5. Security Analysis Using BAN Logic

We conducted a security analysis of the proposed scheme using Burrows-Abadi-Needham Logic (BAN logic) [34]. By using BAN logic, we can determine whether the exchanged information is trustworthy, secure against eavesdropping. For more information on the symbols and primary postulates of BAN logic, please refer to our previous work [35].

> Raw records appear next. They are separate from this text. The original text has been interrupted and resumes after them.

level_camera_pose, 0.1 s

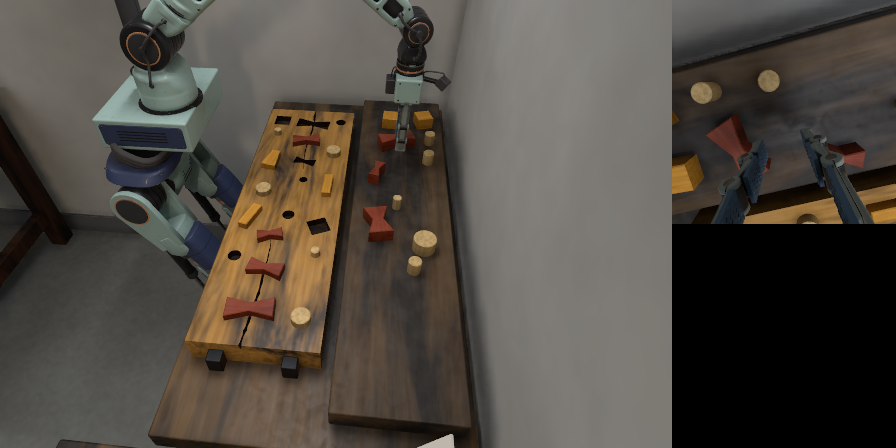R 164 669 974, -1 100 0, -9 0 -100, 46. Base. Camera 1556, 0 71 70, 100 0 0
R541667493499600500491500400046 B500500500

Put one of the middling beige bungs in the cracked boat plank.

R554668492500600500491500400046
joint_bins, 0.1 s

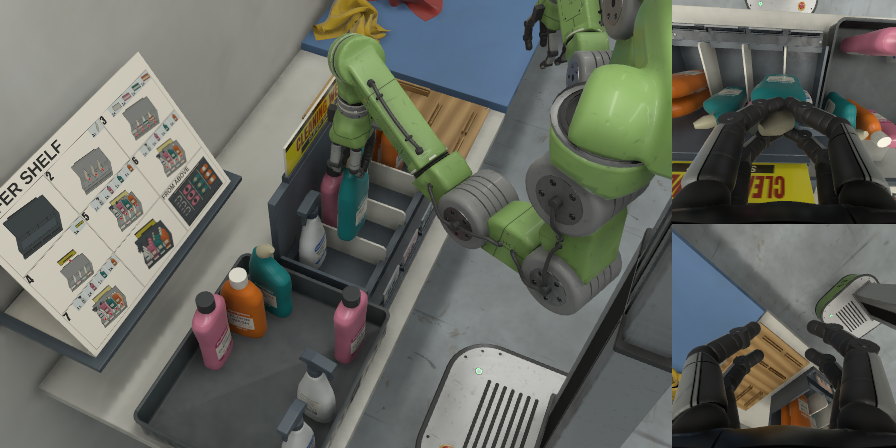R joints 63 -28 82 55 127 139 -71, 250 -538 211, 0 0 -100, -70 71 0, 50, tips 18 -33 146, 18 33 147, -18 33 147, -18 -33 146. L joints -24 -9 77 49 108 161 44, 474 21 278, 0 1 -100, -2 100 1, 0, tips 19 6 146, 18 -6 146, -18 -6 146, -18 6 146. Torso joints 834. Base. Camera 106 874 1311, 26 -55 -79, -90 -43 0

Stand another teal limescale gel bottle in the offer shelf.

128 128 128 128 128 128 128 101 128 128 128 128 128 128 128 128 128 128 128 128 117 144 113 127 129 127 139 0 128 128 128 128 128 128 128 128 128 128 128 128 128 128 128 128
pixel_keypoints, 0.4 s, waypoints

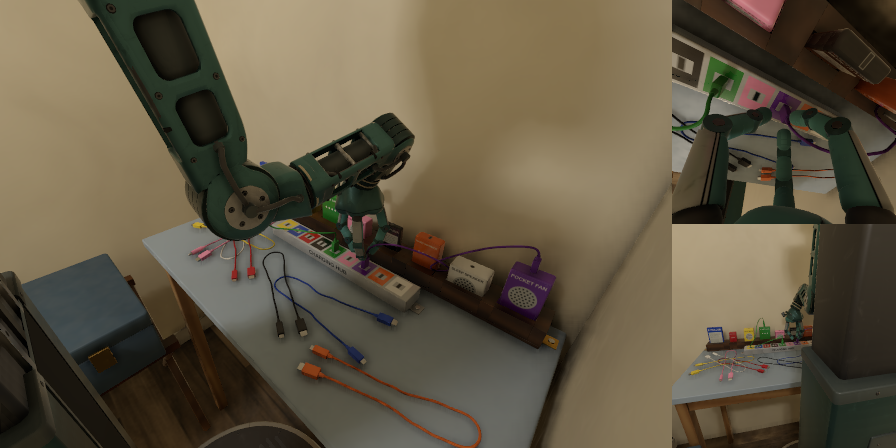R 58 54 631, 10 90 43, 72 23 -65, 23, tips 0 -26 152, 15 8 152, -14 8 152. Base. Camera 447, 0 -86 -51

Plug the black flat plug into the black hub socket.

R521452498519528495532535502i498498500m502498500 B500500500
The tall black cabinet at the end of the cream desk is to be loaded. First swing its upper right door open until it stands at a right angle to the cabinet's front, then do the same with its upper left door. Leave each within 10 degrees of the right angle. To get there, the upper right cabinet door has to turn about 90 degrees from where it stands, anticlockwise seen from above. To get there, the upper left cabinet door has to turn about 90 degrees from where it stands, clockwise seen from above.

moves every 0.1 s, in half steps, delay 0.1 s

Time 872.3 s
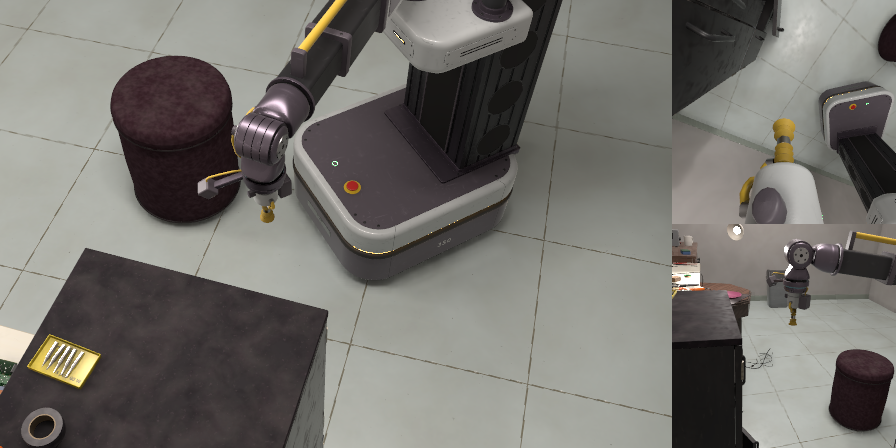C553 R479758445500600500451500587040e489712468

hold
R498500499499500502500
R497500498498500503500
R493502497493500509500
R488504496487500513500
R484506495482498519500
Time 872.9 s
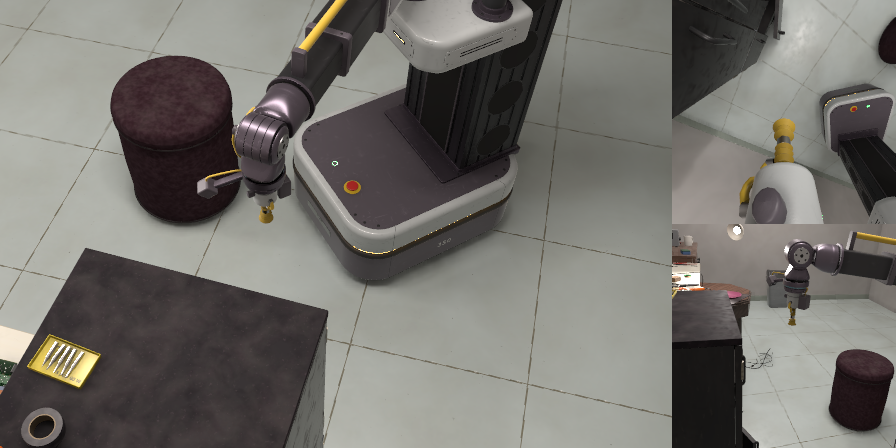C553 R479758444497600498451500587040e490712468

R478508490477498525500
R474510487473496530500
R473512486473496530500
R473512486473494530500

5.1. The Premise and Proof Goals

Suppose there are two entities in the system: client $C_i$ and the server $S$. Before we start the proof, we first translate the messages into an idealized form of BAN logic, the results are shown in

Table 6. The idealized form of the messages.

Message	Flow	Idealized Form
1	$C_i\to S$	$\left\{k_i,A_1,{\left\{A_1,I{D}_i,k_i,T_1\right\}}_{d_i},T_1\right\}$
2	$S\to C_i$	$\{B_2,{\left\{e_{inew},B_2,k_{inew},d_i,SK\right\}}_{h\left(d_i\right|\left|T_1\right)}\}$

.

The goals in BAN Logic are described below. These goals can ensure $C_i$ and $S$ to agree on a shared key $SK$.

$$1.C_i|\equiv C_i\stackrel{SK}{\leftrightarrow }S2.S|\equiv S\stackrel{SK}{\leftrightarrow }{C}_i$$

5.2. Assumptions

We make some assumptions to help us to prove the protocol; assumptions are listed in

Table 7. Assumptions.

Number	Assumptions	Number	Assumptions
A1	$C_i|\equiv \#\left(T_1\right)$	A2	$S|\equiv \#\left(T_1\right)$
A3	$C_i|\equiv \#\left(B_2\right)$	A4	$S|\equiv \#\left(A_1\right)$
A5	$C_i\equiv S\stackrel{h\left(d_i\right|\left|T_1\right)}{\leftrightarrow }{C}_i$	A6	$S\equiv C_i\stackrel{d_i}{\leftrightarrow }S$
A7	$C_i|\equiv S⟾B_2$	A8	$S|\equiv C_i⟾A_1$

. First, we show the proof of assumption A1 and A3.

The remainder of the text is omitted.